HPL's share price has declined by about 14% YTD, underperforming the STI (5.7% YTD). With strengthening hotel income, we believe its valuations will remain attractive.

Strong sales of its residential projects will be another positive catalyst.

Maintain BUY with a target price of $3.42, pegged at a 20% discount to its RNAV.

Source: Kim Eng

Re: Hotel Properties

PostPosted: Thu Dec 06, 2012 5:00 pm
by winston
not vested

Don’t miss out on deep value plays.

We reiterate our BUY call on the stock and raise our target price to SGD3.24, pegged to a 30% discount to RNAV of SGD4.63/share.

Recent rounds of privatization may continue to stir the pot for deep-asset developers to privatise their assets at a bargain.

Source: Kim Eng

http://www.remisiers.org/cms_images/res ... 612121.pdf

Re: Hotel Properties

PostPosted: Wed Apr 16, 2014 7:14 pm
by winston
not vested

We are recommending investors with a mid-longer term view to HOLD/ADD to their HPL holdings as

a.
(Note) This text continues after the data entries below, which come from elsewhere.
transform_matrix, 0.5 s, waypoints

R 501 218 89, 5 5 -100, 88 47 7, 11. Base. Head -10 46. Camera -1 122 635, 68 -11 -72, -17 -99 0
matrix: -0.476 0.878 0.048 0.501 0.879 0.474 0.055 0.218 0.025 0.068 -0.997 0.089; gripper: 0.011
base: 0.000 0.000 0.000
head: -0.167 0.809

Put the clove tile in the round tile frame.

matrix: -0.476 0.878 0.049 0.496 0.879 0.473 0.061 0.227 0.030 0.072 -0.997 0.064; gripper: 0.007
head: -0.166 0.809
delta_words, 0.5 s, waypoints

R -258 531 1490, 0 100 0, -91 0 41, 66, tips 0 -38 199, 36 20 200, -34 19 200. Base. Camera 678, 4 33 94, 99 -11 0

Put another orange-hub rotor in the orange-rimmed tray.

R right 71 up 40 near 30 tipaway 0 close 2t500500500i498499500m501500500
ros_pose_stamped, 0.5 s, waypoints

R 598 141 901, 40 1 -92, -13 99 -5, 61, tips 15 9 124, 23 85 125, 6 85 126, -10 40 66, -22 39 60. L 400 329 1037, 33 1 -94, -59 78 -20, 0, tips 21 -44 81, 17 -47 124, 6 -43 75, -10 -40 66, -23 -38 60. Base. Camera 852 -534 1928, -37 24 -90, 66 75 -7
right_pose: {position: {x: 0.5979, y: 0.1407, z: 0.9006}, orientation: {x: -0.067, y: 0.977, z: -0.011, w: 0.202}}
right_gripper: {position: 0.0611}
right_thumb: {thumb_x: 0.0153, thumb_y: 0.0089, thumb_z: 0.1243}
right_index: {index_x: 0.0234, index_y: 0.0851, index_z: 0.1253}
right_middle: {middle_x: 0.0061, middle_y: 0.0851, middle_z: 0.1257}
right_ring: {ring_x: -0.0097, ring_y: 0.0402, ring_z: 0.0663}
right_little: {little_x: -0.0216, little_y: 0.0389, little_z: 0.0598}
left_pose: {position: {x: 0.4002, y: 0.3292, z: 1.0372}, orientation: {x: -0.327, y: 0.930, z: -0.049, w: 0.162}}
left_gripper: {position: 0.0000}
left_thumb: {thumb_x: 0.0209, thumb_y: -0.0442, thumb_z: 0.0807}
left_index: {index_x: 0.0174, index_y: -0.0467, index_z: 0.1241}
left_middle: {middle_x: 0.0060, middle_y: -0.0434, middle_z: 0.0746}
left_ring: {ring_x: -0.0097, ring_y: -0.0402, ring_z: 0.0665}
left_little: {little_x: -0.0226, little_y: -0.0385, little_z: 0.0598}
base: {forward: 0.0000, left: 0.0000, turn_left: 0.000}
Ong Beng Seng (OBS) and Wheelock Properties (WP) $3.50 a share offer for the 58.09% stake that they do not own in HPL only values the stock at 1.13x its NTA of $3.13 which pales in comparison to UOL’s 1.65x price to book offer for Pan Pacific Hotels in Oct’13;

b. upon the lifting of the trading halt yesterday, HPL shares have traded consistently above the $3.50 per share offer and closed at $3.53 on higher than normal volumes of 2.961mln shares which implies that there is a possibility that OBS’s inlaws, namely the Fu family who cumulatively own 29% of HPL could put in a counter bid on their own given that they have not indicated that they will give in their shares to the OBS/WP consortium;

c. the long-time talked about redevelopment potential of HPL and WP’s assets along orchard road, namely Four Seasons Hotel, Hilton Hotel, HPL House, Forum The Shopping Mall and Wheelock Place will finally start to happen given OBS and WP’s latest move that also states that if nothing were to happen over the next 5 years (after the closing of the offer), their respective stakes will be distributed back to them;

d. based on the 8 cents (4 cents normal and 4 cents special) 2013 dividend, investors are still paid a reasonable 2.3% yield to wait for positive developments to happen;

e. while there is currently no coverage on HPL we note that Kim Eng’s last note in 2012 on the company puts its RNAV at $4.60.